Numerical investigation of the performance and hydrodynamics of a rotating tubular membrane used for liquid–liquid separation

Abstract

The performance of a liquid–liquid separation process based on an axially rotating tubular ceramic membrane operated in a crossflow regime is studied numerically with oil–water dispersions used as a model mixture. Internal hydrodynamics are explored using computational fluid dynamics simulations to obtain the velocity field in the continuous phase (water) and predict the separation efficiency with respect to the dispersed phase (oil). A discrete phase model is used to estimate trajectories of dispersed oil droplets within the membrane channel. The separation performance of the process is evaluated in terms of the droplet cutoff size.

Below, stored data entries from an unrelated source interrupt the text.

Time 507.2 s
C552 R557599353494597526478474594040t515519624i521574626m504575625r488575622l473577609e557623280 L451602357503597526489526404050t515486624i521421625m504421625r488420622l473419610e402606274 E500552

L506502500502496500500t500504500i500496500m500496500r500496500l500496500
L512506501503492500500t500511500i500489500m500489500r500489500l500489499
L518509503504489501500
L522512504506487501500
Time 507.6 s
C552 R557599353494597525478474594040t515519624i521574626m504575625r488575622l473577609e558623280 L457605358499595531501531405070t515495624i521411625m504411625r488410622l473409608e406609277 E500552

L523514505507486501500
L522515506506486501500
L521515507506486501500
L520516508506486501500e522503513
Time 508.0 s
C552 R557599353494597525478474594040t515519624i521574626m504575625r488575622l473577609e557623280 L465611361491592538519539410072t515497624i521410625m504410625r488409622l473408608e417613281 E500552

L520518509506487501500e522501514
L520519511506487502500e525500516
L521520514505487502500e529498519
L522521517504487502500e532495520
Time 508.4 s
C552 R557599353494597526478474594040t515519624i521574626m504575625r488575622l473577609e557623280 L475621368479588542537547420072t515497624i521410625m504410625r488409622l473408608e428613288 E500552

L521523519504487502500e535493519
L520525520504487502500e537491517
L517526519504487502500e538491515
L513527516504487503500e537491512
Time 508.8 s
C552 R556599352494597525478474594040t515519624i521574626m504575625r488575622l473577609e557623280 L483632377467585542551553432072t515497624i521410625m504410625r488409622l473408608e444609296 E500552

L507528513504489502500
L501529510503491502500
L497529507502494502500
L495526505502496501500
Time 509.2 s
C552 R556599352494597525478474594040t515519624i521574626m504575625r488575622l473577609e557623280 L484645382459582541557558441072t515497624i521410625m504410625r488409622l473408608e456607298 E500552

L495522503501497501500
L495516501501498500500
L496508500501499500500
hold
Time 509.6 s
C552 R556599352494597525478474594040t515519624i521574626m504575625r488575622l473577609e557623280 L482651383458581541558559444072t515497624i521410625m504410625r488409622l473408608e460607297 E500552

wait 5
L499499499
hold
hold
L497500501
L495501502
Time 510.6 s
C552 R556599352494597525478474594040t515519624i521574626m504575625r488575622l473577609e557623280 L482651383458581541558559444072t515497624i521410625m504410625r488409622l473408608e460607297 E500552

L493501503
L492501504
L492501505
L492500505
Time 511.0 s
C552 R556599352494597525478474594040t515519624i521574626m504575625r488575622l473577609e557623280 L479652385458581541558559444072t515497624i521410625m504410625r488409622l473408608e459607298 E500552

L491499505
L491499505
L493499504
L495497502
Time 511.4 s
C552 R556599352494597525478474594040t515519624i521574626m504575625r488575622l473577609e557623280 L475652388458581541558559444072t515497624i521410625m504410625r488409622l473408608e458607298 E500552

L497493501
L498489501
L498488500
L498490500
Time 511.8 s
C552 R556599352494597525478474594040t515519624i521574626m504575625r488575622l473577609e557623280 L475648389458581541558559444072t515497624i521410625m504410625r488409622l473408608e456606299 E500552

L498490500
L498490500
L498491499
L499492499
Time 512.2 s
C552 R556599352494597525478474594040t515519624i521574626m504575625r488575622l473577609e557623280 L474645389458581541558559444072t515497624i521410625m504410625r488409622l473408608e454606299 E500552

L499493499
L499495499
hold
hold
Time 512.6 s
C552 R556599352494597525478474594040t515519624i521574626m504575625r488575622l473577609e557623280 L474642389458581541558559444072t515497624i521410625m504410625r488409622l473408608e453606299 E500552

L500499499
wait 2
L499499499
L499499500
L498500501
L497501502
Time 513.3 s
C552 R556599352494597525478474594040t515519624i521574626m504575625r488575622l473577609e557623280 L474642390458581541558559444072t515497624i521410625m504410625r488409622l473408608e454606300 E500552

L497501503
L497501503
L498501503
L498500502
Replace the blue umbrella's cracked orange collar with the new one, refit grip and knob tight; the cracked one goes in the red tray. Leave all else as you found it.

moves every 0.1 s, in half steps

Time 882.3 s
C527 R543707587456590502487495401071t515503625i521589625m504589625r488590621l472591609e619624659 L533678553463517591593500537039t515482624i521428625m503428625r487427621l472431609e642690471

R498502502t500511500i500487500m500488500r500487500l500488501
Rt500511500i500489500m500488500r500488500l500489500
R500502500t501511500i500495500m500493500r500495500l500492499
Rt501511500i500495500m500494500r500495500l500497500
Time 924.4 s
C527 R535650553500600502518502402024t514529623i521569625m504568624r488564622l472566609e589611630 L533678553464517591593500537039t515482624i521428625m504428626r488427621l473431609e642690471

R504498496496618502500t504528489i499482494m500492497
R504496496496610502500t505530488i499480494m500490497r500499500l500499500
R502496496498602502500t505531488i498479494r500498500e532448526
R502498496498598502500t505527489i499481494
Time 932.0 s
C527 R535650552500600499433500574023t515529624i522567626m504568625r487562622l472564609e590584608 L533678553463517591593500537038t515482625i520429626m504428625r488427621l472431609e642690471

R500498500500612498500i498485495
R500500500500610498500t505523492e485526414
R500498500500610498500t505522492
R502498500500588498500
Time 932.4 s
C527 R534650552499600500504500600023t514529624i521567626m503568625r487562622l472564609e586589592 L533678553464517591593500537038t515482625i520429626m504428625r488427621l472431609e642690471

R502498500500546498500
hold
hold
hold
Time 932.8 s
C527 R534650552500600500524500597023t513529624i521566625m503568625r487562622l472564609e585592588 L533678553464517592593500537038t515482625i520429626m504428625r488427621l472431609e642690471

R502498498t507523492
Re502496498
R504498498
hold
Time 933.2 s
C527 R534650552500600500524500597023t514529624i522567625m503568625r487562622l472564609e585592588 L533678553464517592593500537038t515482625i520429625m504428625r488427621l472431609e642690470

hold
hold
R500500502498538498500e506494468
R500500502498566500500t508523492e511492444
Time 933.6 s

Effects of the Reynolds and Swirl numbers on velocity and pressure fields, shear stress, droplet cutoff size, and separation efficiency are investigated. The increased shear stress on the membrane surface due to the angular and the crossflow velocities decreased the accumulation of droplets on the membrane while increasing the separation efficiency. The droplet cutoff size is observed to decrease with an increase in the Reynolds and Swirl numbers. The separation efficiency strongly depends on the Swirl and Stokes numbers but only weekly on the Reynolds number. By increasing the Swirl number of the flow, it may be possible to remove very fine droplets by centrifugal force only and avoid membrane fouling.